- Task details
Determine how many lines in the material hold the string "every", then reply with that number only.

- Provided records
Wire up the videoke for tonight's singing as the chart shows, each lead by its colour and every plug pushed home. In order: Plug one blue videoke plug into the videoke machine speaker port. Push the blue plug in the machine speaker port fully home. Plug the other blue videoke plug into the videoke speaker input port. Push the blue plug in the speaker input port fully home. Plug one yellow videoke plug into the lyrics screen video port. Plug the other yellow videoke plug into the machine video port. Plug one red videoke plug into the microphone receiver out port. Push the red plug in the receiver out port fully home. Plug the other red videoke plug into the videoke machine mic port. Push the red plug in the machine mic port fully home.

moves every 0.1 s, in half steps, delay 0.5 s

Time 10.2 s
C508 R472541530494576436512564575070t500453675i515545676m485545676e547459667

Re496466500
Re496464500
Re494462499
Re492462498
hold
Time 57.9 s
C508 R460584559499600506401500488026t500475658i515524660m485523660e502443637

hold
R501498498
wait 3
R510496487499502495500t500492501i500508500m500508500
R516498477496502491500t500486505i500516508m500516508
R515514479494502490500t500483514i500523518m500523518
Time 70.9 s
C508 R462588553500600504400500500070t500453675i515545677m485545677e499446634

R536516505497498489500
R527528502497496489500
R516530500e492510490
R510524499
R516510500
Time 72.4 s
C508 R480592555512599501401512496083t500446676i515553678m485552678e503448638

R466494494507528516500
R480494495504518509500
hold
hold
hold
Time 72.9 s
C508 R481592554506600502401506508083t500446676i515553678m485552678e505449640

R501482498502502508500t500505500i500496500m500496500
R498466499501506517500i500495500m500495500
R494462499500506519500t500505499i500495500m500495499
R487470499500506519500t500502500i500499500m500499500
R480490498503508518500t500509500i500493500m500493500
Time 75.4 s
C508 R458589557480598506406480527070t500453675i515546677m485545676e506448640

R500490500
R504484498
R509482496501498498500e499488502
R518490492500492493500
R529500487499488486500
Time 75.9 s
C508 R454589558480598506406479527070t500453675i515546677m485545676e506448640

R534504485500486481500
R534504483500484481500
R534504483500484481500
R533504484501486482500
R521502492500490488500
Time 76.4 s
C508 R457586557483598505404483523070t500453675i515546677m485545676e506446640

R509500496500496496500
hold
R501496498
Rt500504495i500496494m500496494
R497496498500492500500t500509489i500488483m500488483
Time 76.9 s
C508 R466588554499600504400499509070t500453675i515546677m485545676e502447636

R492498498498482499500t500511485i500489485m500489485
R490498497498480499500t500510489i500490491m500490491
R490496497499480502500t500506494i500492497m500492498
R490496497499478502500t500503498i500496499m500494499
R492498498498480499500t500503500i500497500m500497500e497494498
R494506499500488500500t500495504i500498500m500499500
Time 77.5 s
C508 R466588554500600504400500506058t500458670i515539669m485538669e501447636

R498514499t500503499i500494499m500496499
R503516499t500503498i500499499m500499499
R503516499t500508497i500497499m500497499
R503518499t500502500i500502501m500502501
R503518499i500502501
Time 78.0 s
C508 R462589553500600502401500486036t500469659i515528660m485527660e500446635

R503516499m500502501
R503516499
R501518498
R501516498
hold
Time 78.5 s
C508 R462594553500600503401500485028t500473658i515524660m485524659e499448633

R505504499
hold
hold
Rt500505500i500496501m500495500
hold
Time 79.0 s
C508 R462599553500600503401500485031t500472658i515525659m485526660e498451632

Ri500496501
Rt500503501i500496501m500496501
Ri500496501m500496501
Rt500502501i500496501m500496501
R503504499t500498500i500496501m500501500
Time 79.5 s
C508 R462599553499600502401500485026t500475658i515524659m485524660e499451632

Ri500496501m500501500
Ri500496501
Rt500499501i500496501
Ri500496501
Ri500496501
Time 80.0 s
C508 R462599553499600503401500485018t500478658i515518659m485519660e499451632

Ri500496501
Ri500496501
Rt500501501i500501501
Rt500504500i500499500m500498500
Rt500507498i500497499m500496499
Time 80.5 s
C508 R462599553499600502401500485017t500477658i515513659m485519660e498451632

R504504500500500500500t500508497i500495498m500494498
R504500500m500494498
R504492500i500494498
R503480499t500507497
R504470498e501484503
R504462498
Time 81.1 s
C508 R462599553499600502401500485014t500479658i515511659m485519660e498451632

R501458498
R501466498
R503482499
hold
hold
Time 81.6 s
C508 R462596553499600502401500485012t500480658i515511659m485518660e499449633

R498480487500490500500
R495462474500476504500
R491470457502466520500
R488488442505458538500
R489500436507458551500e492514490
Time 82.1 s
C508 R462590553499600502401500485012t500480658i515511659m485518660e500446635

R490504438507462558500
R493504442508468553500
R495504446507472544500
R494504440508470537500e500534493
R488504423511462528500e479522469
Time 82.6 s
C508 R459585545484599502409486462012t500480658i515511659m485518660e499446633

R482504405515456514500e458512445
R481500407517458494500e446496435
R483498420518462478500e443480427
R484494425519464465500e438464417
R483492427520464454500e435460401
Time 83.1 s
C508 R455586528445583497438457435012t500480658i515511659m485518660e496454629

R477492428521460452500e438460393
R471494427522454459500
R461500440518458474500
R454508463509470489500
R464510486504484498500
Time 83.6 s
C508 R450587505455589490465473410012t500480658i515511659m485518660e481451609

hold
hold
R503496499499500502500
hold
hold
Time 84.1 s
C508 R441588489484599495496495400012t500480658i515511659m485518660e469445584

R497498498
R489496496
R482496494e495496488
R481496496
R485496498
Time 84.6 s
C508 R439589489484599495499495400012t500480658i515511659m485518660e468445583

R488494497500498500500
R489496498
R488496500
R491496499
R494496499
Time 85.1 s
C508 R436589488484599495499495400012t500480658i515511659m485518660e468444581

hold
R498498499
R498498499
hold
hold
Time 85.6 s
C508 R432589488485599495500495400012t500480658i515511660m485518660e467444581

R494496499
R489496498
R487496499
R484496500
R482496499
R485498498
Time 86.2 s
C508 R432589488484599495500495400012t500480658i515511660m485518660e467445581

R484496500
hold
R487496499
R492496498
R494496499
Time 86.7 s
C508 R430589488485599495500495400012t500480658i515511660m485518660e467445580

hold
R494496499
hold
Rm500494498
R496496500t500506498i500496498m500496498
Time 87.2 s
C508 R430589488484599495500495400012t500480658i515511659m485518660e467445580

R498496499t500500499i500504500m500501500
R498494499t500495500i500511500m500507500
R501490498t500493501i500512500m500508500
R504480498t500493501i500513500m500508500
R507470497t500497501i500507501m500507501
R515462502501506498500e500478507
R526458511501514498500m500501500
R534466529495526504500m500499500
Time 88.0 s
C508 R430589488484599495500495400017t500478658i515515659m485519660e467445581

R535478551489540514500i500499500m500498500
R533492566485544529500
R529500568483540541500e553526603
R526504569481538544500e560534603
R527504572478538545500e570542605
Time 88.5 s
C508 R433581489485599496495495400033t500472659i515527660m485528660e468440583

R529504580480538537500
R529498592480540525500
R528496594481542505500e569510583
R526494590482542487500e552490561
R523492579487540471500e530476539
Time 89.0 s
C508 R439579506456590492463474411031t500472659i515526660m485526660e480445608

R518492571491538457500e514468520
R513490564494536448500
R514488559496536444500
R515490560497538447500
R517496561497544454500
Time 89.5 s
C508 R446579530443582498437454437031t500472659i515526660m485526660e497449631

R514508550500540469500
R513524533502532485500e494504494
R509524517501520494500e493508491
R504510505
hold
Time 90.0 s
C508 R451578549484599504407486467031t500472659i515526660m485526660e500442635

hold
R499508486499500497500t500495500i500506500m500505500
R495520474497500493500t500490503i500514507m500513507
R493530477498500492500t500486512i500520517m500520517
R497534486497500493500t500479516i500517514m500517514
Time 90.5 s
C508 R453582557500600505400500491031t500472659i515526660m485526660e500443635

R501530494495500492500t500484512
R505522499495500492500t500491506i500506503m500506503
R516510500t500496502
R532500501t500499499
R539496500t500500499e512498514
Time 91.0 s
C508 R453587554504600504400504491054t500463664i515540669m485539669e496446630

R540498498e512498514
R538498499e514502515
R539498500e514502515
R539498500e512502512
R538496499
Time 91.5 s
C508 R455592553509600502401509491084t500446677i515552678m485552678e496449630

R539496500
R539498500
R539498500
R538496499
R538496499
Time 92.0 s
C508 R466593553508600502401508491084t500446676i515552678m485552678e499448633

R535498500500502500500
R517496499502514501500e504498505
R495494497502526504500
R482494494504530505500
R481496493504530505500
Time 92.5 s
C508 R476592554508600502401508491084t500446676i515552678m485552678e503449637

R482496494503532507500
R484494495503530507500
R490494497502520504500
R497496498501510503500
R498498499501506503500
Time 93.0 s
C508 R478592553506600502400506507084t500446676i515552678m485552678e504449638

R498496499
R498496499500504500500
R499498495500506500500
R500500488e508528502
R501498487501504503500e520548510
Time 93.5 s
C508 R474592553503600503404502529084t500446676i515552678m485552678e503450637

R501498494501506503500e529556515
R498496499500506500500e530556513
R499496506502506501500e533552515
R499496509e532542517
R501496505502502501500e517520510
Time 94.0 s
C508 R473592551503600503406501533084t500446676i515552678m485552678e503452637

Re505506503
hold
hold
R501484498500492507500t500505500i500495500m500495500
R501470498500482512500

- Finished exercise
2